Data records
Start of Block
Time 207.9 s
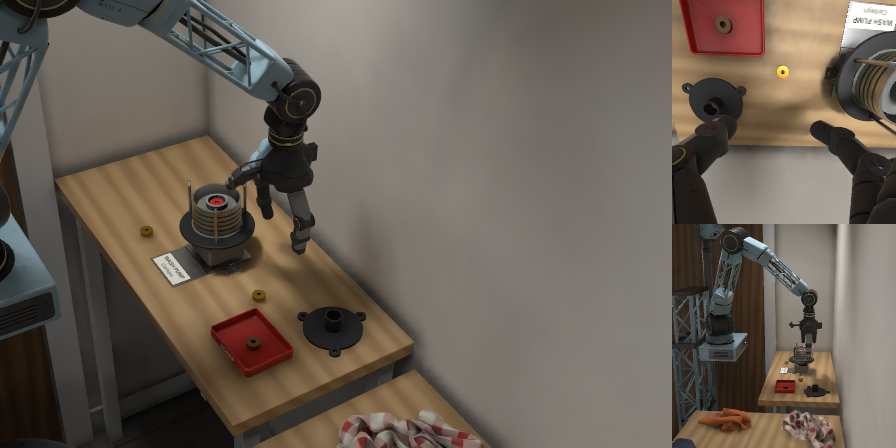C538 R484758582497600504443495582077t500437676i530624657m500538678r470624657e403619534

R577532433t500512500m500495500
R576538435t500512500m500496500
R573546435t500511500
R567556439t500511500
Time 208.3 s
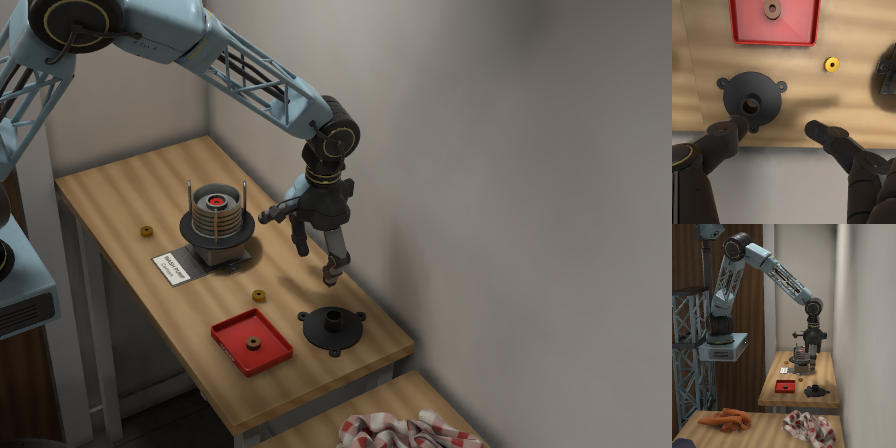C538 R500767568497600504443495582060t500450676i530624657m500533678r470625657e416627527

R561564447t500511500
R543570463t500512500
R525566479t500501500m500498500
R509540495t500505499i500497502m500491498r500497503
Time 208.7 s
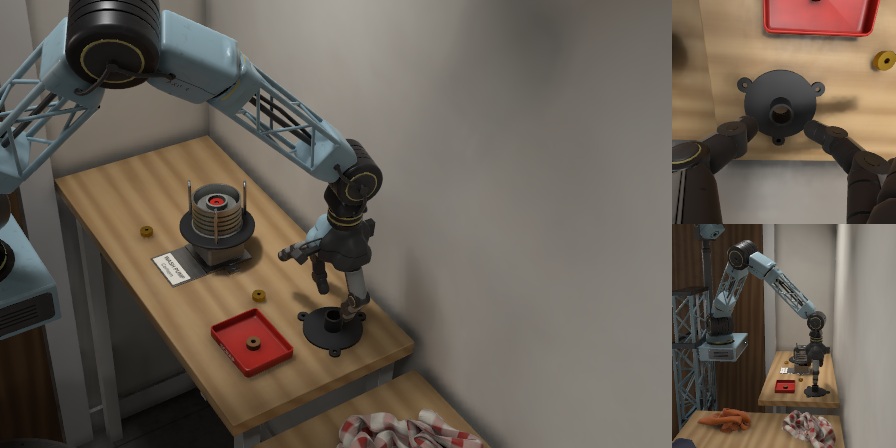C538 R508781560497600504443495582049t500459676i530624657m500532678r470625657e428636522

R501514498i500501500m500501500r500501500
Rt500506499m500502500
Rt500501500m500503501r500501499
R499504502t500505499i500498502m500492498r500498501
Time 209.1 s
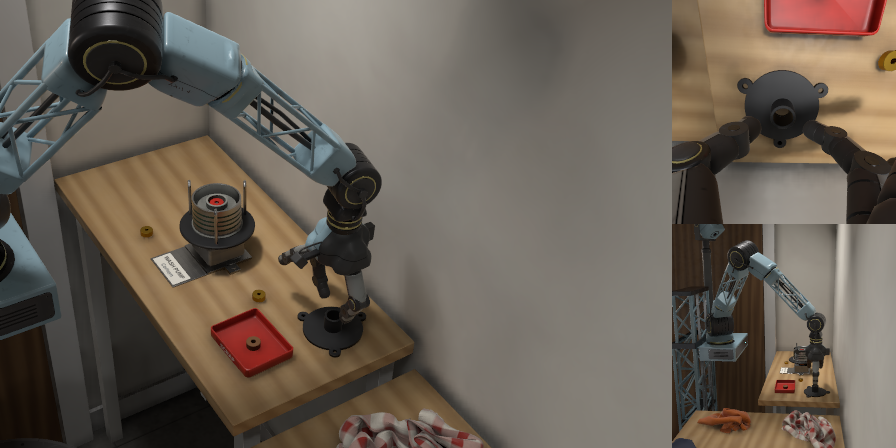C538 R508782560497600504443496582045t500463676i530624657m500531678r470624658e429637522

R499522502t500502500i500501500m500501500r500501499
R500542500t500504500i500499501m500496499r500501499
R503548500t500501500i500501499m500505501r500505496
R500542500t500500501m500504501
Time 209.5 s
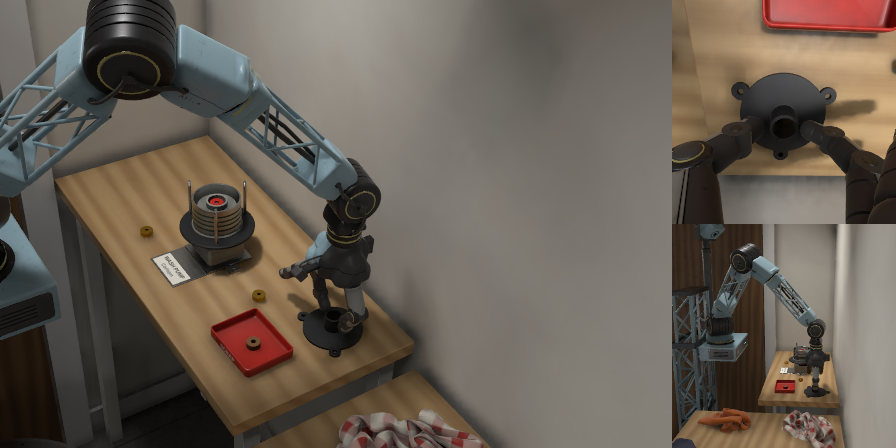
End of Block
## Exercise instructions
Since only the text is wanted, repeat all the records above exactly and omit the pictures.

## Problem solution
Time 207.9 s
C538 R484758582497600504443495582077t500437676i530624657m500538678r470624657e403619534

R577532433t500512500m500495500
R576538435t500512500m500496500
R573546435t500511500
R567556439t500511500
Time 208.3 s
C538 R500767568497600504443495582060t500450676i530624657m500533678r470625657e416627527

R561564447t500511500
R543570463t500512500
R525566479t500501500m500498500
R509540495t500505499i500497502m500491498r500497503
Time 208.7 s
C538 R508781560497600504443495582049t500459676i530624657m500532678r470625657e428636522

R501514498i500501500m500501500r500501500
Rt500506499m500502500
Rt500501500m500503501r500501499
R499504502t500505499i500498502m500492498r500498501
Time 209.1 s
C538 R508782560497600504443496582045t500463676i530624657m500531678r470624658e429637522

R499522502t500502500i500501500m500501500r500501499
R500542500t500504500i500499501m500496499r500501499
R503548500t500501500i500501499m500505501r500505496
R500542500t500500501m500504501
Time 209.5 s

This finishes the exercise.